Let these examples suffice. Their purpose is merely to remind the reader of these generally known facts and to present them in an arrangement that accords with our particular problem. Shakespeare mixes the sublime and the low, the tragic and the comic in an inexhaustible abundance of proportions. And the picture is further enriched if we also consider the fabulous and fantastic comedies in which there are also occasional overtones of the tragic. Among the tragedies there is none in which a single level of style is maintained from beginning to end. Even in
Macbeth
we have the grotesque scene with the porter (2, 1).
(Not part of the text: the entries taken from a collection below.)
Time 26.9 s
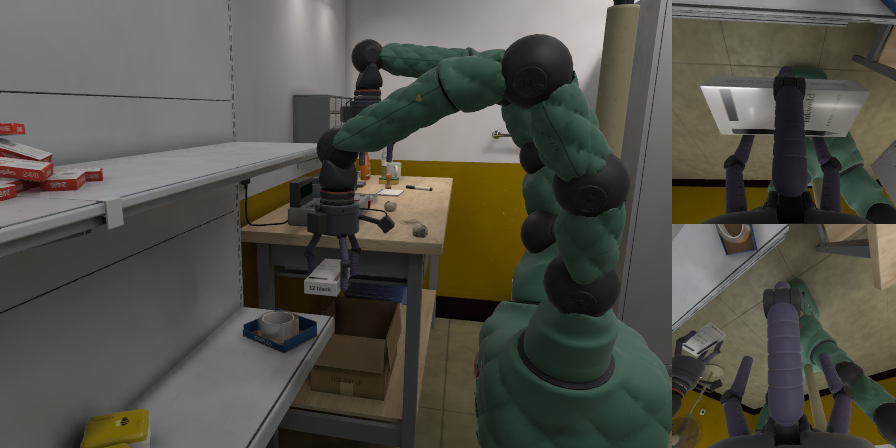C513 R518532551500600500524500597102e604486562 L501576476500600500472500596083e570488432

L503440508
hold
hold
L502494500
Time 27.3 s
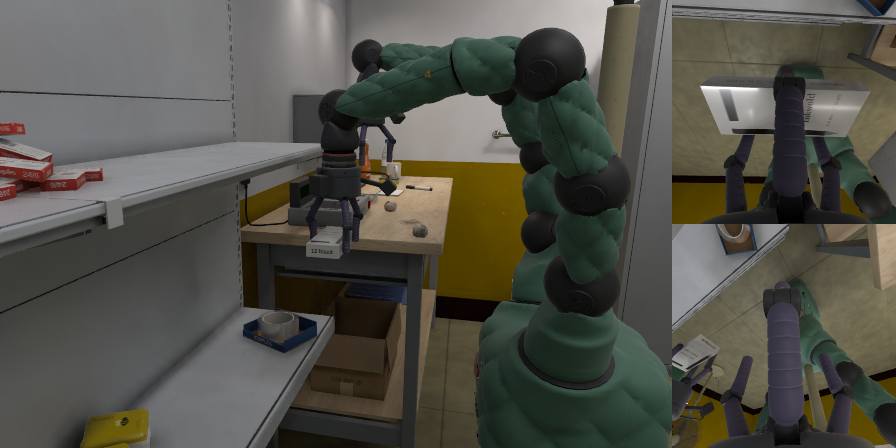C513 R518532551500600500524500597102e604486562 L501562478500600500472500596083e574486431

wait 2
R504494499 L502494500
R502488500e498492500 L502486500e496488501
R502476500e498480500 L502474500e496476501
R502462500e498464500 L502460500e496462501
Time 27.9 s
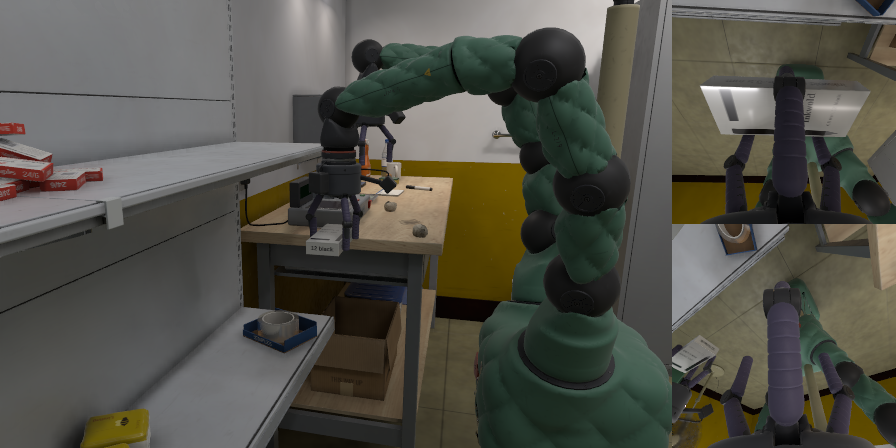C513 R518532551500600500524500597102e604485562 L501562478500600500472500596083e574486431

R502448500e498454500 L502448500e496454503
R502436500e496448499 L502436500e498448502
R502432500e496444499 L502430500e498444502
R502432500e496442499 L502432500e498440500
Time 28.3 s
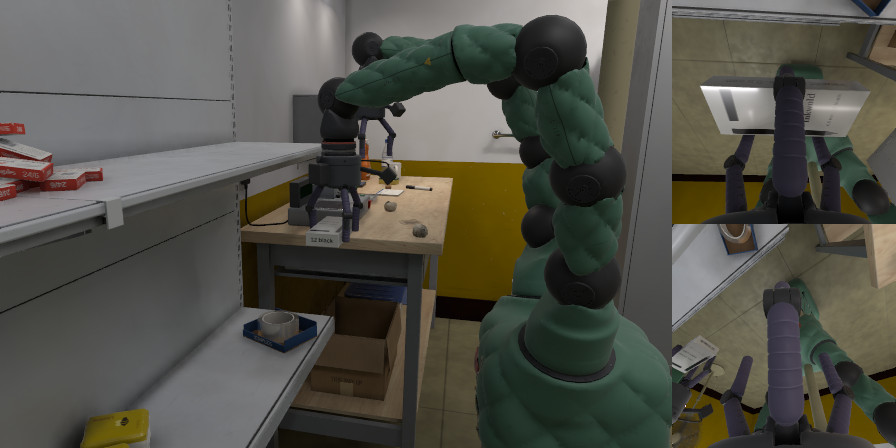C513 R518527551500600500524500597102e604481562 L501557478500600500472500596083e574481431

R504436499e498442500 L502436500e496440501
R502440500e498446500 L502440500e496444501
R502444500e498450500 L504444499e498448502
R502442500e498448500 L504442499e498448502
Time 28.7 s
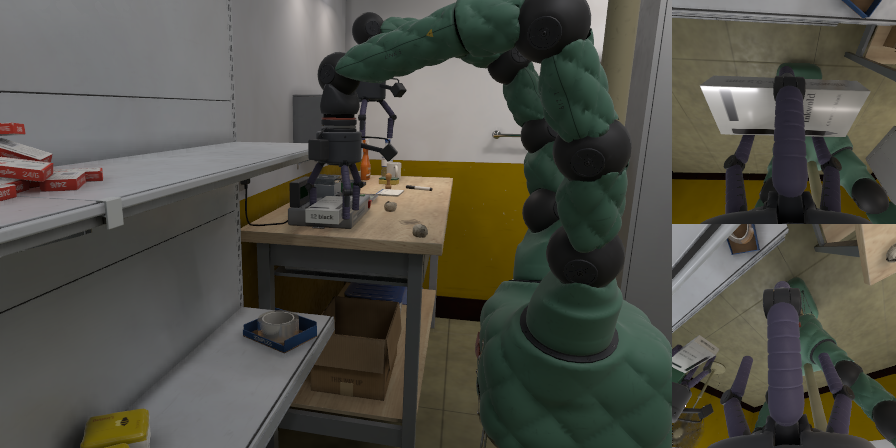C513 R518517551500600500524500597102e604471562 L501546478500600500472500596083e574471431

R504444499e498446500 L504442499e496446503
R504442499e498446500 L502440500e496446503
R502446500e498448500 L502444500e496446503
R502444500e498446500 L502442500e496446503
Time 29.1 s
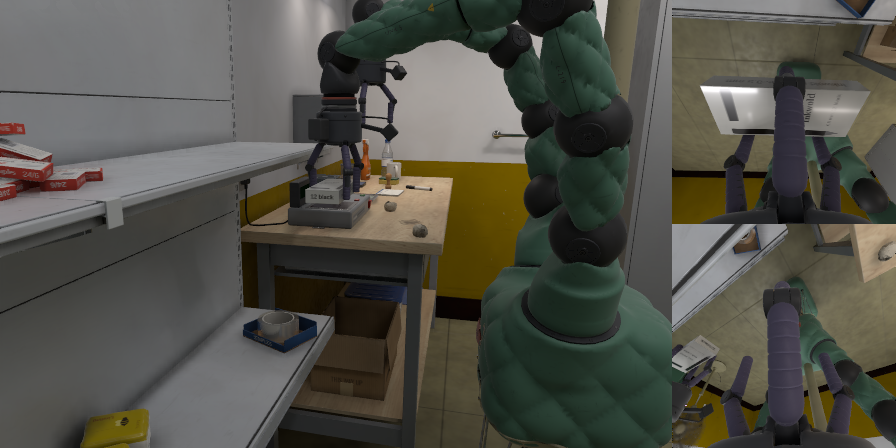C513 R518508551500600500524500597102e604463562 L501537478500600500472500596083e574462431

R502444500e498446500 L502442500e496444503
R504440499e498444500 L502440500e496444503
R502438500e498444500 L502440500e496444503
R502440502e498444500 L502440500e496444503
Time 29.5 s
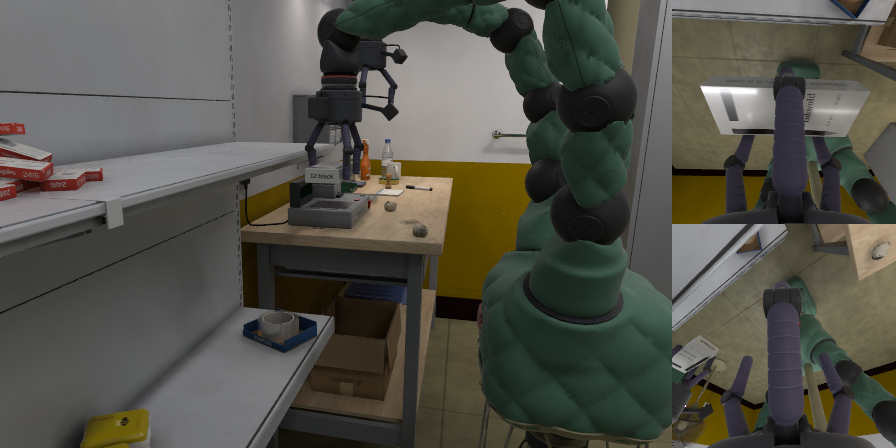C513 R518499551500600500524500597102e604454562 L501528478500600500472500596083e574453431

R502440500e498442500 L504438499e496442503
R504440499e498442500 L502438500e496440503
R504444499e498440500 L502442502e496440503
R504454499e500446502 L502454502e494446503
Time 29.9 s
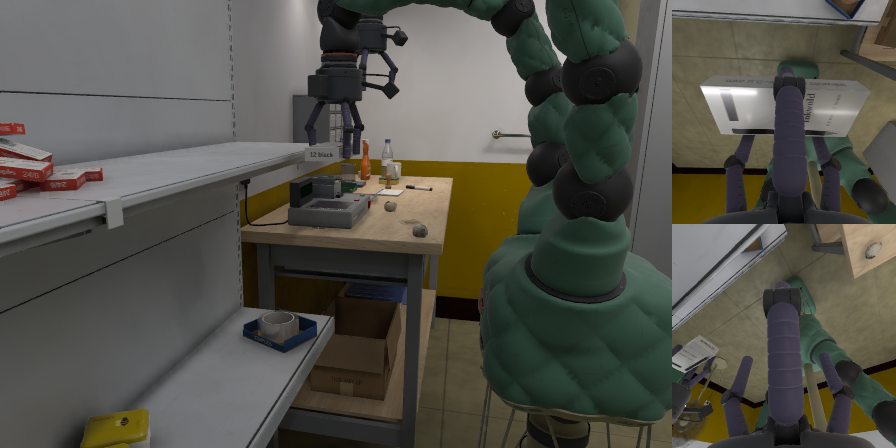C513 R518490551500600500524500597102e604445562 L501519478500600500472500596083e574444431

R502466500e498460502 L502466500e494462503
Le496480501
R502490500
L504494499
In the course of the sixteenth century the conscious distinction of the categories of tragic and comic in human destiny had come to the fore again. A similar distinction was not, it is true, entirely unknown during the Middle Ages, but in those earlier centuries the conception of the tragic could not develop unimpeded. This is not entirely due—as a matter of fact it is not due at all—to the fact that the tragic works of antiquity were unknown, that antique theory had been forgotten or misundersood. Facts of this nature could not have interfered with the independent development of the tragic. The reason is rather that the Christian figural view of human life was opposed to a development of the tragic. However serious the events of earthly existence might be, high above them stood the towering and all-embracing dignity of a single event, the appearance of Christ, and everything tragic was but figure or reflection of a single complex of events, into which it necessarily flowed at last: the complex of the Fall, of Christ’s birth and passion, and of the Last Judgment. This implies a transposition of the center of gravity from life on earth into a life beyond, with the result that no tragedy ever reached its conclusion here below. To be sure, we had occasion earlier, especially in the chapter on Dante, to point out that this by no means signifies a devaluation of life on earth or of human individuality; but it did bring with it a blunting of tragic climaxes here on earth and a transposition of catharsis into the other world.
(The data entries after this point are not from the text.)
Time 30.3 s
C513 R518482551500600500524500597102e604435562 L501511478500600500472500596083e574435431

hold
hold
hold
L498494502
Then, in the course of the sixteenth century, the Christian-figural schema lost its hold in almost all parts of Europe. The issue into the beyond, although it was totally abandoned only in rare instances, lost in certainty and unmistakability. And at the same time antique models (first Seneca, then the Greeks also) and antique theory reappeared, unclouded. The powerful influence of the authors of antiquity greatly furthered the development of the tragic. It was, however, unavoidable that this influence should at times have been at odds with the new forces which, arising from contemporary conditions and the autochthonous culture, were driving toward the tragic.